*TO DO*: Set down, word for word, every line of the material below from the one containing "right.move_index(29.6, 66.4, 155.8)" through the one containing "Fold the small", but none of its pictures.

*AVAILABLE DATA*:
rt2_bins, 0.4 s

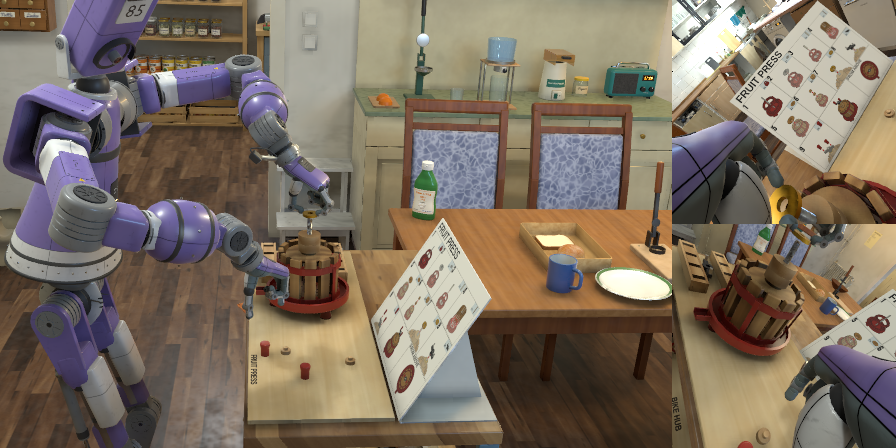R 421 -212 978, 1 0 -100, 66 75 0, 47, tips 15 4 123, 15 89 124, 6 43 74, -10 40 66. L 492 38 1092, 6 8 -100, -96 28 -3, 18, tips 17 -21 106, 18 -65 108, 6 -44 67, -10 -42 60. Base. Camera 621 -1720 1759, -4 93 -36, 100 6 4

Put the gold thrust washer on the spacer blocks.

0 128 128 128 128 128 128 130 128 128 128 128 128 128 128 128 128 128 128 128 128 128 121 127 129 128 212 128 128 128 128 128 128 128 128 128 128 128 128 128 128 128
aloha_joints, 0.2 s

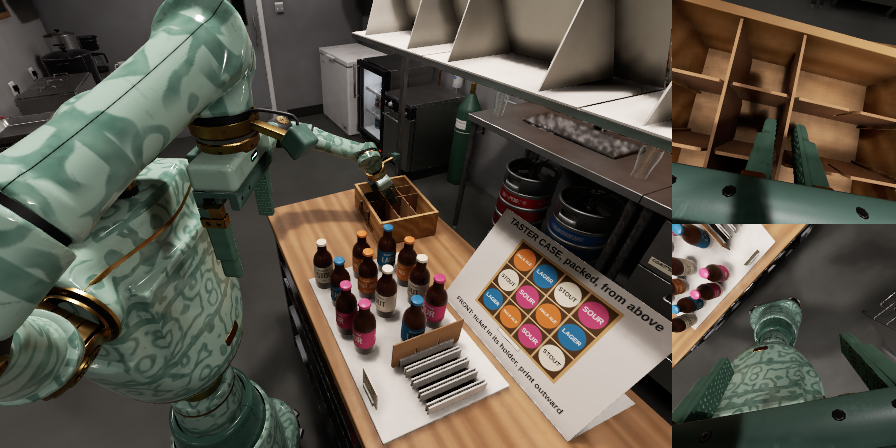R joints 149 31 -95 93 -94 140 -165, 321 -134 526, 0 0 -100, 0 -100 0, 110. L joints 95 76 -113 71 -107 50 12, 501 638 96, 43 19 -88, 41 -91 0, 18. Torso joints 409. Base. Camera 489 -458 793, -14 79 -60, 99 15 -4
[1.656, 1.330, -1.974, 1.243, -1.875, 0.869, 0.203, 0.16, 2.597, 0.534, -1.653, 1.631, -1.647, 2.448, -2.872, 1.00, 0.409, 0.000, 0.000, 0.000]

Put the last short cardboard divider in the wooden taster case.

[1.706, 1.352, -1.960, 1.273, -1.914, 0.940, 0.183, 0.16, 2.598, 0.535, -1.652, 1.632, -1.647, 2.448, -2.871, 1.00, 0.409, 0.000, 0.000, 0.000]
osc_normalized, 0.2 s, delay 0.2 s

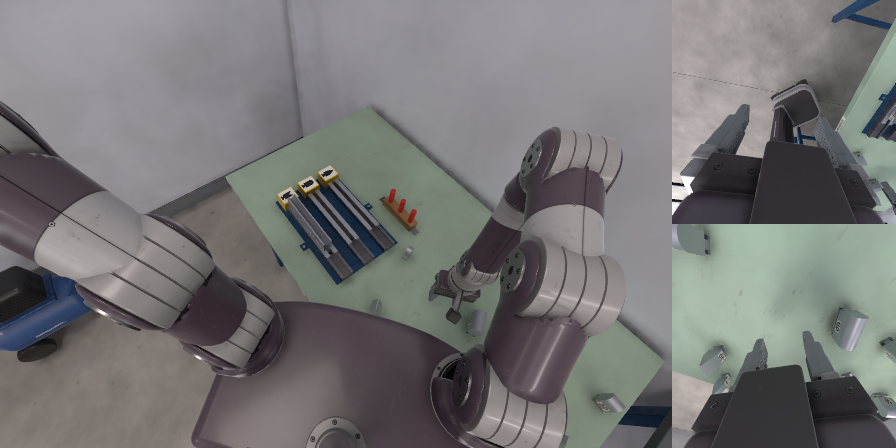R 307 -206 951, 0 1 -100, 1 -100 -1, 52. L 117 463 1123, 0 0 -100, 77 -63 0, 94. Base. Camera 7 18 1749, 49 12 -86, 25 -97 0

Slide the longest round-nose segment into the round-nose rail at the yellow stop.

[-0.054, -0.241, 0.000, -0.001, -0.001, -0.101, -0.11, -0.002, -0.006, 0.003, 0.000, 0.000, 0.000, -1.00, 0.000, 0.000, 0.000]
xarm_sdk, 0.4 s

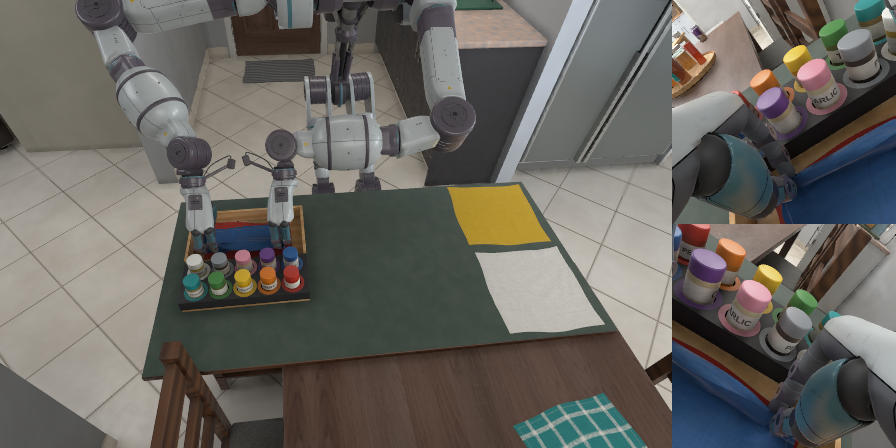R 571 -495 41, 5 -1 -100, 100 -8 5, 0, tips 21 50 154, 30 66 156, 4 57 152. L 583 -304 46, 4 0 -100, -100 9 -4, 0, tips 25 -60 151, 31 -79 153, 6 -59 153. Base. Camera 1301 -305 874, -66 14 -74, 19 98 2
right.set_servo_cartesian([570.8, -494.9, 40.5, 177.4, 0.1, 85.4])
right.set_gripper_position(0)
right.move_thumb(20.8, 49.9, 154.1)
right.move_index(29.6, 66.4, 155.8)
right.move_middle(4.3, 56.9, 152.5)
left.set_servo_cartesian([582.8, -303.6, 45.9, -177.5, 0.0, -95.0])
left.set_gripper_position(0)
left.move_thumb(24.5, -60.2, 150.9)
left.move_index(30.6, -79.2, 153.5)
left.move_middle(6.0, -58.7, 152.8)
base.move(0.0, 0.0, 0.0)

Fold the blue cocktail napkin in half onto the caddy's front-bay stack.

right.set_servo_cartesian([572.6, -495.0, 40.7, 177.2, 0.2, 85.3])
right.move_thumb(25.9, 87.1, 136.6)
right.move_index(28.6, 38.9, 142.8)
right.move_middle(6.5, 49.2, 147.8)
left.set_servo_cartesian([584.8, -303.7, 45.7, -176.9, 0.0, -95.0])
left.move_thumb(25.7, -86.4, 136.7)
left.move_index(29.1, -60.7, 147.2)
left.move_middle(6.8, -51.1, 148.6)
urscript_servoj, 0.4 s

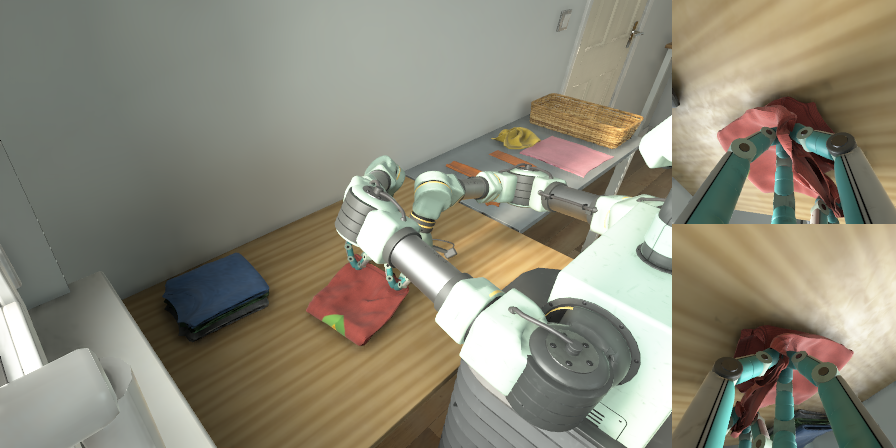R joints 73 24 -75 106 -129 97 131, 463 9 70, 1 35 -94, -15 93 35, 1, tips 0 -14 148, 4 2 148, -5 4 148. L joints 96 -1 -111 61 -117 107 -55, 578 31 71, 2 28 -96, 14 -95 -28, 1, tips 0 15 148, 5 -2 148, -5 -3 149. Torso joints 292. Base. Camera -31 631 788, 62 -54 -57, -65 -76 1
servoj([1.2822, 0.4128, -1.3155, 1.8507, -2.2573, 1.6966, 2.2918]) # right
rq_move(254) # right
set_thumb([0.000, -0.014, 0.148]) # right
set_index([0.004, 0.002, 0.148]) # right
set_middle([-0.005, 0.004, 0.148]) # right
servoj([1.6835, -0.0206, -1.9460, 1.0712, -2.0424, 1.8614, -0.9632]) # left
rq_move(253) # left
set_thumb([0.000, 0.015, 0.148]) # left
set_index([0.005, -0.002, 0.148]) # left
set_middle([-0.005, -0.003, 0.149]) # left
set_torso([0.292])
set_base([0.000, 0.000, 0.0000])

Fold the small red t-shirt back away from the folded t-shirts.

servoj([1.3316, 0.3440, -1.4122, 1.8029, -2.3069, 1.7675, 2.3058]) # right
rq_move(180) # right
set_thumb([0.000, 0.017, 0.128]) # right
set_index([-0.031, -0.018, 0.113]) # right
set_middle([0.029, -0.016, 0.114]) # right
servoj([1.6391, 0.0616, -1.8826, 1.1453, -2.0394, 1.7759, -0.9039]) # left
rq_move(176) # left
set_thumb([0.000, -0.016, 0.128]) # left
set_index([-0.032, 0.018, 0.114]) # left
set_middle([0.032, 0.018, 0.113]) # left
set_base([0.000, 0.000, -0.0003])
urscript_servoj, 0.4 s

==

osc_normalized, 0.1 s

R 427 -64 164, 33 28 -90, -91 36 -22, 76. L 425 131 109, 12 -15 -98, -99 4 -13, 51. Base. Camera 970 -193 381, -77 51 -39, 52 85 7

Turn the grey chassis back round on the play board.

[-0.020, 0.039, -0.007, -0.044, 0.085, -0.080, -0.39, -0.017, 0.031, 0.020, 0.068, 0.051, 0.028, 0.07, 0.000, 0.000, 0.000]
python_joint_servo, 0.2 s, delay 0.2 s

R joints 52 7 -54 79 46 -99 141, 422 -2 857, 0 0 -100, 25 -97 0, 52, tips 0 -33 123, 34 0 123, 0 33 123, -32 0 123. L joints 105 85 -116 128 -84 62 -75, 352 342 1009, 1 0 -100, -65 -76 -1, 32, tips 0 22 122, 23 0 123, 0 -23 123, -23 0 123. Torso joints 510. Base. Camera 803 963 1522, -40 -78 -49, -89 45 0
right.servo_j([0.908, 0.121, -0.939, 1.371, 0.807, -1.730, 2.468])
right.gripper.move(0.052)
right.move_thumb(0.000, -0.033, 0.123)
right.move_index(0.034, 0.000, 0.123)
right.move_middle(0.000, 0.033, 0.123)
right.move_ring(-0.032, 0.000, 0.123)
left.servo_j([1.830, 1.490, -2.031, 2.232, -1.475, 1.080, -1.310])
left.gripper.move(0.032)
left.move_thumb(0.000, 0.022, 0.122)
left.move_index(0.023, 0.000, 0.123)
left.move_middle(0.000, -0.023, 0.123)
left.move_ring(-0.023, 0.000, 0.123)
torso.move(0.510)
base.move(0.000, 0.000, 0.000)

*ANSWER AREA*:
right.move_index(29.6, 66.4, 155.8)
right.move_middle(4.3, 56.9, 152.5)
left.set_servo_cartesian([582.8, -303.6, 45.9, -177.5, 0.0, -95.0])
left.set_gripper_position(0)
left.move_thumb(24.5, -60.2, 150.9)
left.move_index(30.6, -79.2, 153.5)
left.move_middle(6.0, -58.7, 152.8)
base.move(0.0, 0.0, 0.0)

Fold the blue cocktail napkin in half onto the caddy's front-bay stack.

right.set_servo_cartesian([572.6, -495.0, 40.7, 177.2, 0.2, 85.3])
right.move_thumb(25.9, 87.1, 136.6)
right.move_index(28.6, 38.9, 142.8)
right.move_middle(6.5, 49.2, 147.8)
left.set_servo_cartesian([584.8, -303.7, 45.7, -176.9, 0.0, -95.0])
left.move_thumb(25.7, -86.4, 136.7)
left.move_index(29.1, -60.7, 147.2)
left.move_middle(6.8, -51.1, 148.6)
urscript_servoj, 0.4 s

R joints 73 24 -75 106 -129 97 131, 463 9 70, 1 35 -94, -15 93 35, 1, tips 0 -14 148, 4 2 148, -5 4 148. L joints 96 -1 -111 61 -117 107 -55, 578 31 71, 2 28 -96, 14 -95 -28, 1, tips 0 15 148, 5 -2 148, -5 -3 149. Torso joints 292. Base. Camera -31 631 788, 62 -54 -57, -65 -76 1
servoj([1.2822, 0.4128, -1.3155, 1.8507, -2.2573, 1.6966, 2.2918]) # right
rq_move(254) # right
set_thumb([0.000, -0.014, 0.148]) # right
set_index([0.004, 0.002, 0.148]) # right
set_middle([-0.005, 0.004, 0.148]) # right
servoj([1.6835, -0.0206, -1.9460, 1.0712, -2.0424, 1.8614, -0.9632]) # left
rq_move(253) # left
set_thumb([0.000, 0.015, 0.148]) # left
set_index([0.005, -0.002, 0.148]) # left
set_middle([-0.005, -0.003, 0.149]) # left
set_torso([0.292])
set_base([0.000, 0.000, 0.0000])

Fold the small red t-shirt back away from the folded t-shirts.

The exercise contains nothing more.